O autoconhecimento é uma faca de dois gumes. Eu acredito que uma pessoa que não se conheça, dificilmente vai ser feliz. Isso porque ela não vai saber o que realmente aprecia. Com isso, ela vai tentar buscar aquilo que os outros apreciam. Uma pessoa que aprecia algo que é simples, que admira uma vida de interior, de fazenda, por exemplo, quando passa a ter uma vida muito diferente daquela, sem se conhecer muito bem, não vai conseguir ser feliz. Ao mesmo tempo, o autoconhecimento pode levar a duas situações. Uma delas, mais positiva, é fazer o melhor possível para tentar ser feliz, assim como fazer feliz quem está ao seu lado. Esse é o tipo de felicidade que eu acredito. Outra situação, mais negativa, é a pessoa ser extremamente narcísica e egoísta. Nesse caso, a pessoa que se conhecer bem talvez terá mais dificuldade para ser feliz.

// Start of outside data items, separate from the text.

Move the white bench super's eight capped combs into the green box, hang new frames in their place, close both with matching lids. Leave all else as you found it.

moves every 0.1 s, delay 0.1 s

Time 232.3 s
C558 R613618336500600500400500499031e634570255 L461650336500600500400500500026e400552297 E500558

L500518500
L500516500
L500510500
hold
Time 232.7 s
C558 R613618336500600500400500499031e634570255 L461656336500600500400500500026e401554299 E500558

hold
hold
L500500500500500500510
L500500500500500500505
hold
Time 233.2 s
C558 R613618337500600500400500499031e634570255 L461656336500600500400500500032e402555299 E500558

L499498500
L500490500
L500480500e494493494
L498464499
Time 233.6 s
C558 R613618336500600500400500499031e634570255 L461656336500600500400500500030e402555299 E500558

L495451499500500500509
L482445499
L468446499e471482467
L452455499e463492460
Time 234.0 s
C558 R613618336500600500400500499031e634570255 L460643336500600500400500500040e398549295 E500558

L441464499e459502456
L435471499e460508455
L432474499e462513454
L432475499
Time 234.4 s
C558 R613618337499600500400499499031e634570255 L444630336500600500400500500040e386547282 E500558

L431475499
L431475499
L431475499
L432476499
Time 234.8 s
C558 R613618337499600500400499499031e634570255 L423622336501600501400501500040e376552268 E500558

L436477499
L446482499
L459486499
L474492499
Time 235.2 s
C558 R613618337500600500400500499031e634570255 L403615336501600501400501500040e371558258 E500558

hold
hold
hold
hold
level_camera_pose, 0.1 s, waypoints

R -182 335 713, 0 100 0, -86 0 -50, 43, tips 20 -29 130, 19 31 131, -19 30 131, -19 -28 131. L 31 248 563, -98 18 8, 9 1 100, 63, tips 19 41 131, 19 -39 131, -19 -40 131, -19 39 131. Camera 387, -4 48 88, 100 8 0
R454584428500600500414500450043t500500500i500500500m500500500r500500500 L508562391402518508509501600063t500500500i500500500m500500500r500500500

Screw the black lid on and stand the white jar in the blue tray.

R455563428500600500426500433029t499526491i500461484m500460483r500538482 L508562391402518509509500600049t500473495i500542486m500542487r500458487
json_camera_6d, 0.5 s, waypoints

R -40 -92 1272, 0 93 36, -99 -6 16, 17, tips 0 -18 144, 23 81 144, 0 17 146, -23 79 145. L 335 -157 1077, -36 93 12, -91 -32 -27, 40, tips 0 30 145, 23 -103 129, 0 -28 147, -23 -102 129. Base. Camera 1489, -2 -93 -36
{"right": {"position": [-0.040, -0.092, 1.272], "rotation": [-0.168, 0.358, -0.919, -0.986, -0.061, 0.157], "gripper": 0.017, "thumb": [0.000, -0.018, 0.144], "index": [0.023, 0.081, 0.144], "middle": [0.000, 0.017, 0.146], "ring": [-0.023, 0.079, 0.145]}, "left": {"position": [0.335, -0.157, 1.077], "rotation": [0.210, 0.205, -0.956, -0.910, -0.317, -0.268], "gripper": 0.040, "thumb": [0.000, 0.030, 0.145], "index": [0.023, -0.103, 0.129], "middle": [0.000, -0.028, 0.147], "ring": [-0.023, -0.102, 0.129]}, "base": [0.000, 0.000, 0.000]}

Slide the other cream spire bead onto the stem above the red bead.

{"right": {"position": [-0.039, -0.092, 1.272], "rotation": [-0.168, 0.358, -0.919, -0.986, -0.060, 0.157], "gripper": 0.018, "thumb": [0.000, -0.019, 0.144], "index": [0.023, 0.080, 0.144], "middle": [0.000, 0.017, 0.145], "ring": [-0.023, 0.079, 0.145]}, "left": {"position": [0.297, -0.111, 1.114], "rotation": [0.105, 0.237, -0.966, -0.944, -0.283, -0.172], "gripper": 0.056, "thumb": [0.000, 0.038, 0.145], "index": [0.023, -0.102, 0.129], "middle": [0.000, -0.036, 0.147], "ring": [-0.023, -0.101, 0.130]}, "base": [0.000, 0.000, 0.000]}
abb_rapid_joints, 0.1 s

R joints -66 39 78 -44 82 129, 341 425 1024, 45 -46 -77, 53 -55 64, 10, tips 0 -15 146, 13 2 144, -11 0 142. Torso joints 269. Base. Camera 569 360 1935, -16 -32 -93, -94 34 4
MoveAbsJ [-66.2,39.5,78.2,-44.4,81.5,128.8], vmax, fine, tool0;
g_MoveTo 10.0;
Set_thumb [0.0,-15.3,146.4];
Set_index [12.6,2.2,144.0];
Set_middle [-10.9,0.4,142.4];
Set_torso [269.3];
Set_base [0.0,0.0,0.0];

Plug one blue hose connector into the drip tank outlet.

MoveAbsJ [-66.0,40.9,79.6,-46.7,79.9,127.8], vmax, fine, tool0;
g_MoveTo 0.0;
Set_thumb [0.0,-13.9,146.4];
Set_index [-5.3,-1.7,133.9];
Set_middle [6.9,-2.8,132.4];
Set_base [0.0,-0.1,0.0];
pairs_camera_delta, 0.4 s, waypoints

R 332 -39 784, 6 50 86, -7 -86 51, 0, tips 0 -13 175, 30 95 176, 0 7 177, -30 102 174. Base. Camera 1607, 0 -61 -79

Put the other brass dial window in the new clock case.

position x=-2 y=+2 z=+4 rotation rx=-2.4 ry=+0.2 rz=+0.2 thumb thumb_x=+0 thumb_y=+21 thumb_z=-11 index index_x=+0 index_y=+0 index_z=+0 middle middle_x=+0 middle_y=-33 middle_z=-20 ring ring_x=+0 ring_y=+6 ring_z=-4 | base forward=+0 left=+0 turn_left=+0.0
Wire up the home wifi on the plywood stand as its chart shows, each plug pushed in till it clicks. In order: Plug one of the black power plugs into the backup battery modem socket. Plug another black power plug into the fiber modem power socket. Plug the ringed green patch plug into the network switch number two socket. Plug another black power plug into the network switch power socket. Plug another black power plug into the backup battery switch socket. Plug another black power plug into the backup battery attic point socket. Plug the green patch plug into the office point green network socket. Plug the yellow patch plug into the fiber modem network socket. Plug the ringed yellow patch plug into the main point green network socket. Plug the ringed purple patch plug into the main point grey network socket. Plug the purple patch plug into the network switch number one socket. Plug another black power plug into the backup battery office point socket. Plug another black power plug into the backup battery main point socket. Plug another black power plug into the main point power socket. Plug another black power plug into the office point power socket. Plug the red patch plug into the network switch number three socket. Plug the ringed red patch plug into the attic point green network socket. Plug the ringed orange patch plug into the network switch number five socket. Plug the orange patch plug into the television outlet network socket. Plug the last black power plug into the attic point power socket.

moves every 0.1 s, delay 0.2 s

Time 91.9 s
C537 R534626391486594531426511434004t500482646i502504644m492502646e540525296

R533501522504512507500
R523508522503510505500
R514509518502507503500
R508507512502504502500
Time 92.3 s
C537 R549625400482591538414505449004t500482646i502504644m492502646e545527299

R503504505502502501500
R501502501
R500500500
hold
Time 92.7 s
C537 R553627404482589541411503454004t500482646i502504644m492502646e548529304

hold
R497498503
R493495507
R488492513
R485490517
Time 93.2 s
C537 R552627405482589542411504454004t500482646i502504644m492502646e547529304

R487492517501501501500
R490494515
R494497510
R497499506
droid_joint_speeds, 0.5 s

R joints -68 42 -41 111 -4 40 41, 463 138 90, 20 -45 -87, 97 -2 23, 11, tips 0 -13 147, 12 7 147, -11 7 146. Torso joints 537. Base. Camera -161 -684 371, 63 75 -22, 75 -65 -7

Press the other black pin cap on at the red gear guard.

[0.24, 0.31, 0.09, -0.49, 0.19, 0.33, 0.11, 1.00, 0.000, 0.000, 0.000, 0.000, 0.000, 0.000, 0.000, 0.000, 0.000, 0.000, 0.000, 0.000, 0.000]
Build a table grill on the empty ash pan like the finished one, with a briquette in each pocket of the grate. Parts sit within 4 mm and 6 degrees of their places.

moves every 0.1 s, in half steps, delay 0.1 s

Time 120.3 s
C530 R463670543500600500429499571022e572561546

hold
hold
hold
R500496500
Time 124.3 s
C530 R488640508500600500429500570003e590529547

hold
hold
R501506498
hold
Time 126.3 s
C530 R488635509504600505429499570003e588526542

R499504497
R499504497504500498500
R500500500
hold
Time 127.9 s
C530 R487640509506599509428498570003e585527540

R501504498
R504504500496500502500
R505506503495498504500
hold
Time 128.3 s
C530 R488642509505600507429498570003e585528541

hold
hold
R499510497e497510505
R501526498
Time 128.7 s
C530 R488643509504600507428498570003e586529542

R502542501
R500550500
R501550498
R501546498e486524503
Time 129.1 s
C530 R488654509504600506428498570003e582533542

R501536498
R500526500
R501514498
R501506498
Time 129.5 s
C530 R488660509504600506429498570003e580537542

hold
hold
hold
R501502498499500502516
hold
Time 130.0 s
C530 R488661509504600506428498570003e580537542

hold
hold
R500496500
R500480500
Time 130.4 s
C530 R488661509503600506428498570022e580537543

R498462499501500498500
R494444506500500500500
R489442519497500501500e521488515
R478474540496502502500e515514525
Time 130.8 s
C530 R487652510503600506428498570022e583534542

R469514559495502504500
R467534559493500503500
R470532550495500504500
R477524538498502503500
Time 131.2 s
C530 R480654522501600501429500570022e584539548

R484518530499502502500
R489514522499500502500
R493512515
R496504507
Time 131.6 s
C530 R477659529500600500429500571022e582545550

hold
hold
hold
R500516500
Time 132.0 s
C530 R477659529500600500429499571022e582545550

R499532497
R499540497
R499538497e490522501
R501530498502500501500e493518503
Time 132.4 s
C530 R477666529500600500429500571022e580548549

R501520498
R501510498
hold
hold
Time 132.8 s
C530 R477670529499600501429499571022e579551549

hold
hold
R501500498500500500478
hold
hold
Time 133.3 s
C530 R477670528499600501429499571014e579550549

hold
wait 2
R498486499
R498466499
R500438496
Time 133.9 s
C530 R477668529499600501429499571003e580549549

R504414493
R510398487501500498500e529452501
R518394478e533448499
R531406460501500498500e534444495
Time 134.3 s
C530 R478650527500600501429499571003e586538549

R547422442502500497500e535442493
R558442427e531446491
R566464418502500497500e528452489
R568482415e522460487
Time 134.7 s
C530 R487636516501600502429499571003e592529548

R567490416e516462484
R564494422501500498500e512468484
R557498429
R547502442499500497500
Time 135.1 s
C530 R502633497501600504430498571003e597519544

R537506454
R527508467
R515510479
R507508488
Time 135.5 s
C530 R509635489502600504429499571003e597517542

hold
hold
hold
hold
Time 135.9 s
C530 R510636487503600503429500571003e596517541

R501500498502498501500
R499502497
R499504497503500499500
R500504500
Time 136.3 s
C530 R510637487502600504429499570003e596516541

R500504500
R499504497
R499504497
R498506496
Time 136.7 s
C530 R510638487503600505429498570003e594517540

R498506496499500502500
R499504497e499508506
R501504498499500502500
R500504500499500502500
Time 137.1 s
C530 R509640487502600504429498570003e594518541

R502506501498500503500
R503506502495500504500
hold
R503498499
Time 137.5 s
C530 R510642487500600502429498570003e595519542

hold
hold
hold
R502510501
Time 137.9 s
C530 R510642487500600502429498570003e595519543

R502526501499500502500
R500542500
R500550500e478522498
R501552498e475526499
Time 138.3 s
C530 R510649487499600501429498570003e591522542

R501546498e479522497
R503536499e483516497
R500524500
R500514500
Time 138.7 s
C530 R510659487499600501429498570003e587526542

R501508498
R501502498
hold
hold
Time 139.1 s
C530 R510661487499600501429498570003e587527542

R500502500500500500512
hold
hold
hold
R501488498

O que é preciso para ser feliz?
Há alguns estudos na UFMG, como o da Faculdade de Ciências Econômicas (Face), em que os pesquisadores perceberam que existem algumas condições mínimas, em termos econômicos, para ser feliz. Precisamos, por exemplo, de um local adequado para viver, de uma cidade agradável, acesso à saúde e a várias comodidades. Temos que ter o mínimo para ser feliz, mas à medida que atingimos um patamar, por mais rico que sejamos, não teremos mais esse sentimento associado às questões econômicas. Dizer que o dinheiro em si traz felicidade é uma inverdade. Condições boas de vida, como ter onde morar, uma cidade não violenta, esse mínimo, nós precisamos para encontrar a felicidade. Por outro lado, pesquisas da Universidade da Califórnia que se dedicam a estudar a felicidade e estilos de vida ligados a ela, destacam a simplicidade como forma de alcançar a felicidade. A simplicidade da qual falam, seria o consumo apenas daquilo que é necessário.
*Ética a Nicômaco
O livro Ética a Nicômaco, escrito por Aristóteles por volta de 300 a.C, defende que a felicidade é o maior bem desejado pelos homens e a finalidade de suas ações. Entretanto, ela não é reconhecida da mesma forma por todas as pessoas. De acordo com o livro, os sábios entendem que a felicidade é um fim em si mesma, e outros como “alguma coisa simples e óbvia, como o prazer, a riqueza ou as honras” (Aristóteles, 1973, p.251). Aristóteles, ao perceber o não consenso a respeito do conceito de felicidade, identificou três modos de vida: a guiada pelo prazer, a política e a contemplativa. Na vida guiada pelo prazer, pensa-se que o bem e a felicidade são sinônimos de satisfação de impulsos, assim como para os outros animais. Na vida política, se busca por honrarias e grandes feitos, como se a felicidade dependesse do olhar do outro. Na contemplativa, a mais elevada segundo o autor, se busca o bem por ser um bem, e não por querer outra coisa a partir dele. Assim, as pessoas são orientadas pelo exercício da razão.